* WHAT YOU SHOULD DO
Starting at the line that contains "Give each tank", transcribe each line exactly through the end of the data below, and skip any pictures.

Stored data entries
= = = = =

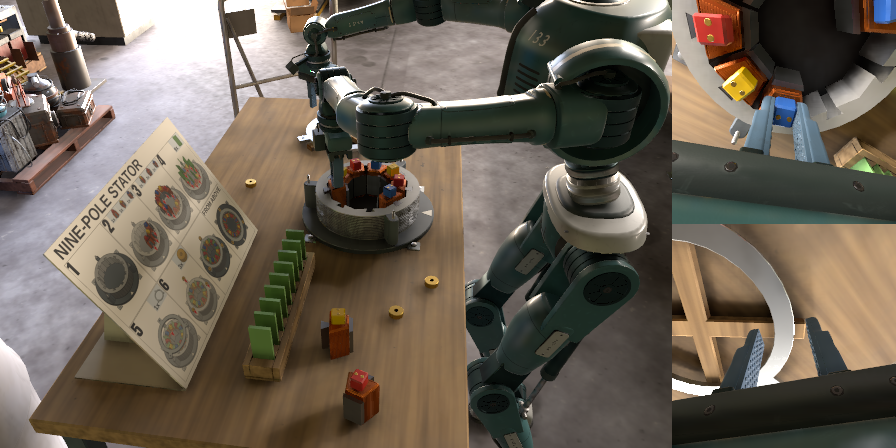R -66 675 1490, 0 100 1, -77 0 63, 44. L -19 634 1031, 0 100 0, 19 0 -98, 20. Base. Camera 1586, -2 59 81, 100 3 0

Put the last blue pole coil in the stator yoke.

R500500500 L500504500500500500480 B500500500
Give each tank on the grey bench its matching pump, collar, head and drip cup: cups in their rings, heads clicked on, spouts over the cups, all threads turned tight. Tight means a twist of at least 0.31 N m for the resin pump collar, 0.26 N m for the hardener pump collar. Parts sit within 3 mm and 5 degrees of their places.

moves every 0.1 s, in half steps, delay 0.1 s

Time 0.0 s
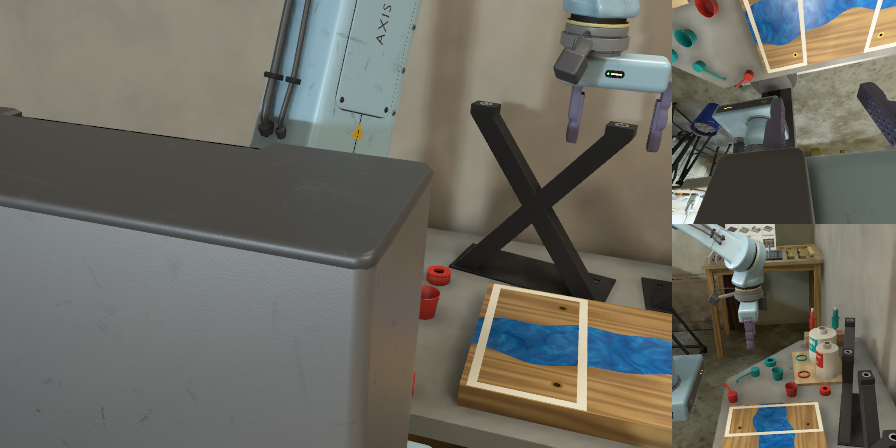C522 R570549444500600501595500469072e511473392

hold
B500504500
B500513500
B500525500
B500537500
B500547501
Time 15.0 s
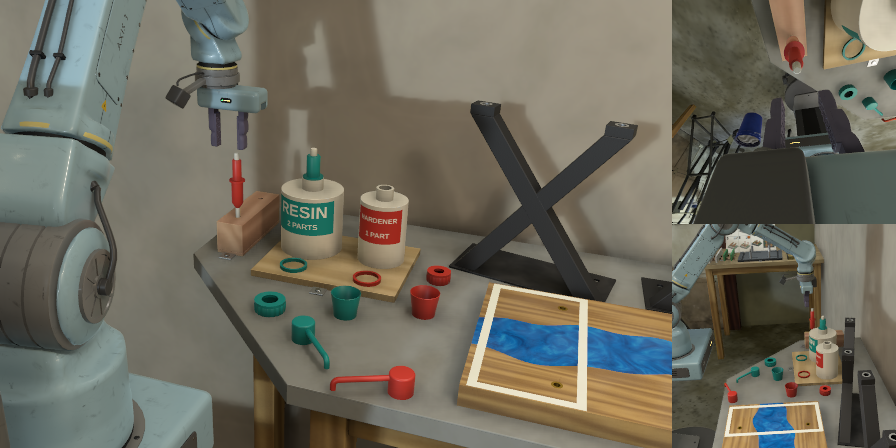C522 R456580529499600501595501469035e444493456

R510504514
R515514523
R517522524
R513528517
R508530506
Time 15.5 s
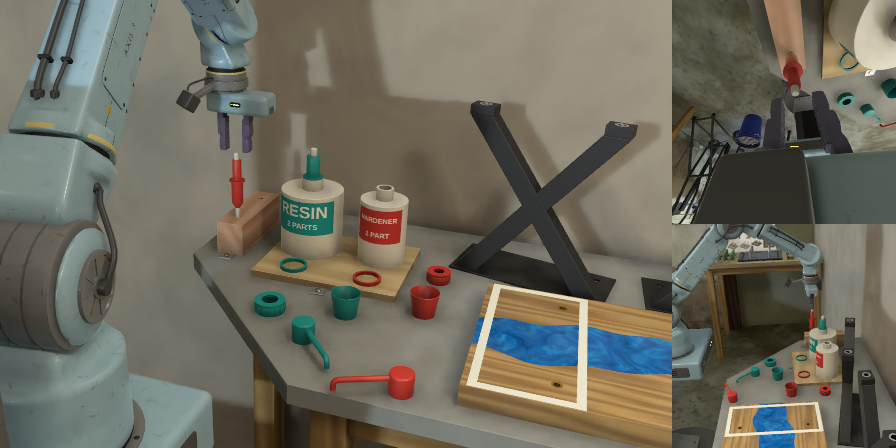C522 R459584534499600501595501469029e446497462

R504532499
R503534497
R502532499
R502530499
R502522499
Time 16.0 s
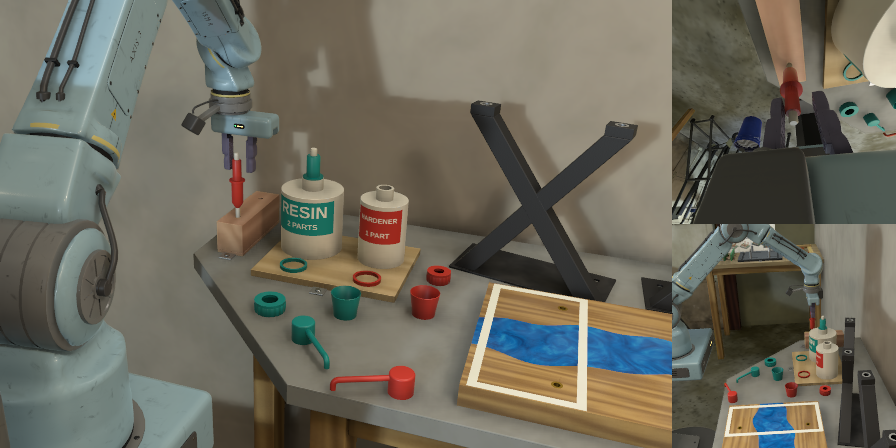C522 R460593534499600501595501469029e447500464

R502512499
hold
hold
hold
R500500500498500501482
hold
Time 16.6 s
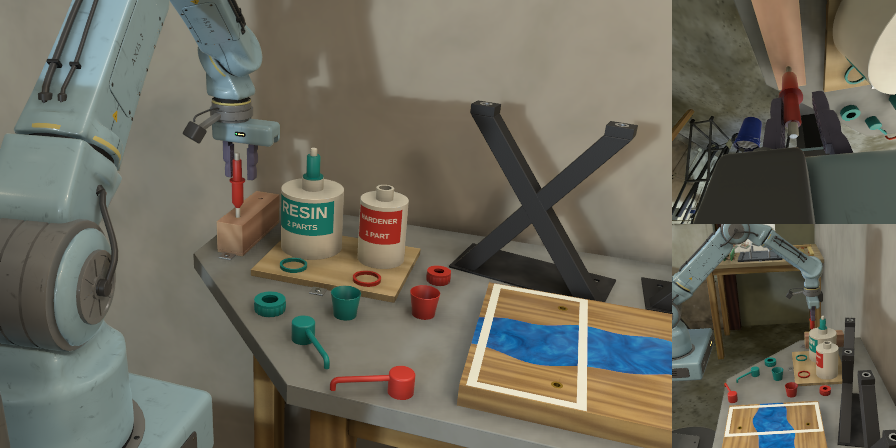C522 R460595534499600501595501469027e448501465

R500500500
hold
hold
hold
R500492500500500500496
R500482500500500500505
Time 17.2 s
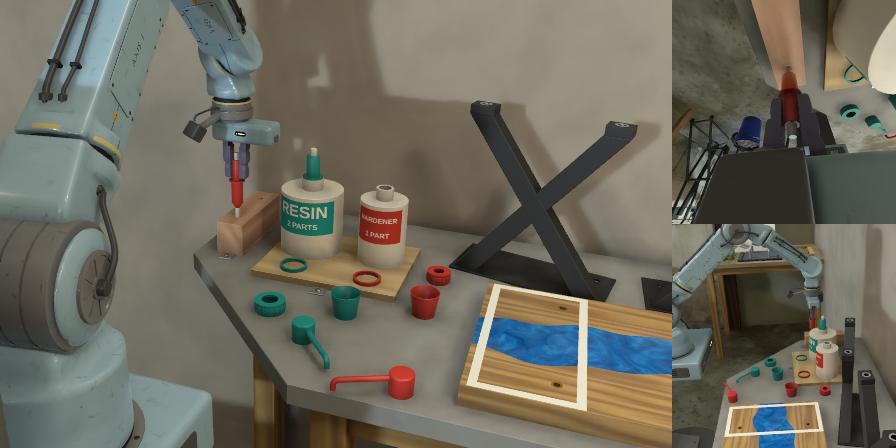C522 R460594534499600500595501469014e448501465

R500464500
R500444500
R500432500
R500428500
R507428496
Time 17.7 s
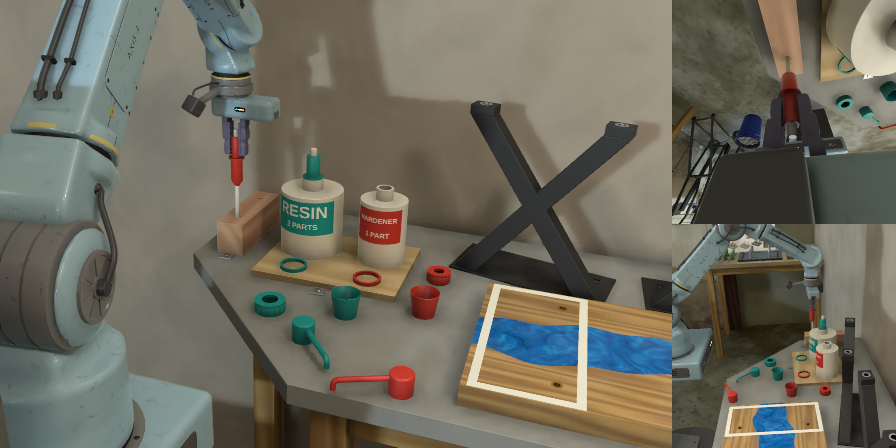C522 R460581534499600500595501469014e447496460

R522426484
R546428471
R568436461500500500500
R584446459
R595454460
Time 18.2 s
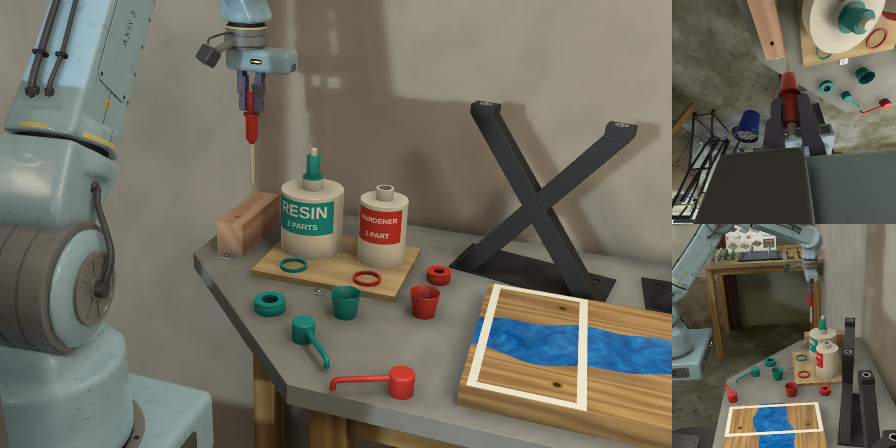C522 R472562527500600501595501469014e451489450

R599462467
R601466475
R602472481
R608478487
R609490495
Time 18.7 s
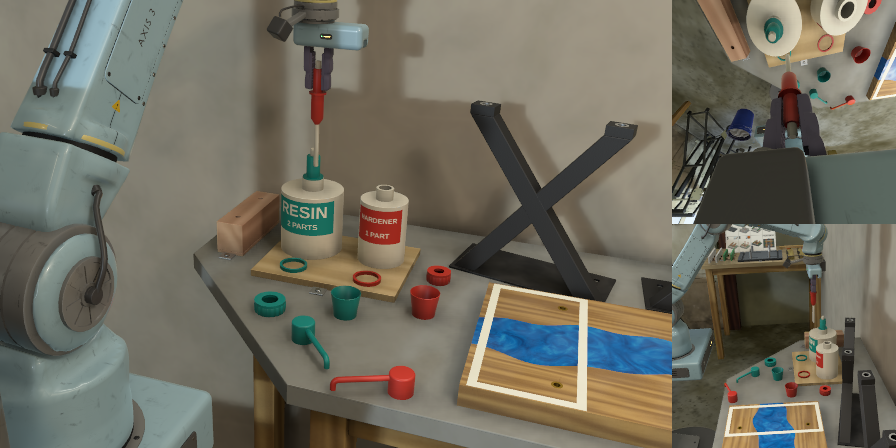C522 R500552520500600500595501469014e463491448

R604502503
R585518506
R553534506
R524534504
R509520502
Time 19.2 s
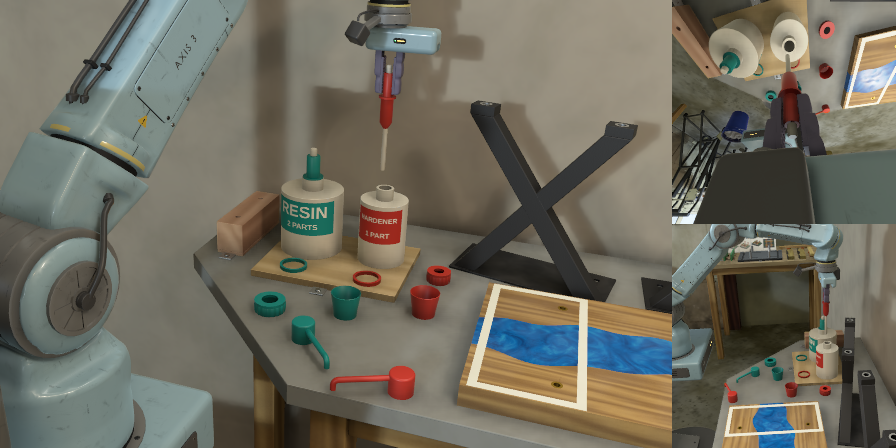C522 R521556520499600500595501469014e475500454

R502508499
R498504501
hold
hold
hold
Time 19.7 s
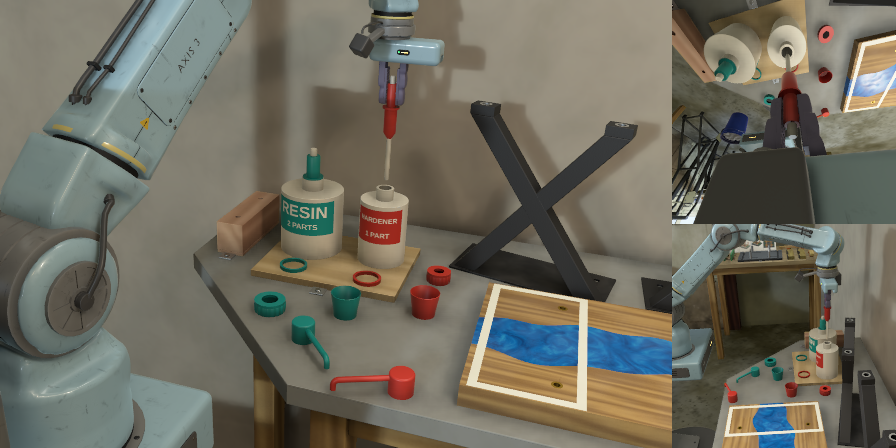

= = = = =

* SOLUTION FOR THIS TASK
Give each tank on the grey bench its matching pump, collar, head and drip cup: cups in their rings, heads clicked on, spouts over the cups, all threads turned tight. Tight means a twist of at least 0.31 N m for the resin pump collar, 0.26 N m for the hardener pump collar. Parts sit within 3 mm and 5 degrees of their places.

moves every 0.1 s, in half steps, delay 0.1 s

Time 0.0 s
C522 R570549444500600501595500469072e511473392

hold
B500504500
B500513500
B500525500
B500537500
B500547501
Time 15.0 s
C522 R456580529499600501595501469035e444493456

R510504514
R515514523
R517522524
R513528517
R508530506
Time 15.5 s
C522 R459584534499600501595501469029e446497462

R504532499
R503534497
R502532499
R502530499
R502522499
Time 16.0 s
C522 R460593534499600501595501469029e447500464

R502512499
hold
hold
hold
R500500500498500501482
hold
Time 16.6 s
C522 R460595534499600501595501469027e448501465

R500500500
hold
hold
hold
R500492500500500500496
R500482500500500500505
Time 17.2 s
C522 R460594534499600500595501469014e448501465

R500464500
R500444500
R500432500
R500428500
R507428496
Time 17.7 s
C522 R460581534499600500595501469014e447496460

R522426484
R546428471
R568436461500500500500
R584446459
R595454460
Time 18.2 s
C522 R472562527500600501595501469014e451489450

R599462467
R601466475
R602472481
R608478487
R609490495
Time 18.7 s
C522 R500552520500600500595501469014e463491448

R604502503
R585518506
R553534506
R524534504
R509520502
Time 19.2 s
C522 R521556520499600500595501469014e475500454

R502508499
R498504501
hold
hold
hold
Time 19.7 s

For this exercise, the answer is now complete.